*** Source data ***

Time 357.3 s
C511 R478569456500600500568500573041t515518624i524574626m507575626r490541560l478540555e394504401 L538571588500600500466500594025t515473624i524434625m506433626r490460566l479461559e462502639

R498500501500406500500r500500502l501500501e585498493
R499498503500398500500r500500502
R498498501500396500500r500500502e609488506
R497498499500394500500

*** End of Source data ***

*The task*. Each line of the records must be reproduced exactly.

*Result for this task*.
Time 357.3 s
C511 R478569456500600500568500573041t515518624i524574626m507575626r490541560l478540555e394504401 L538571588500600500466500594025t515473624i524434625m506433626r490460566l479461559e462502639

R498500501500406500500r500500502l501500501e585498493
R499498503500398500500r500500502
R498498501500396500500r500500502e609488506
R497498499500394500500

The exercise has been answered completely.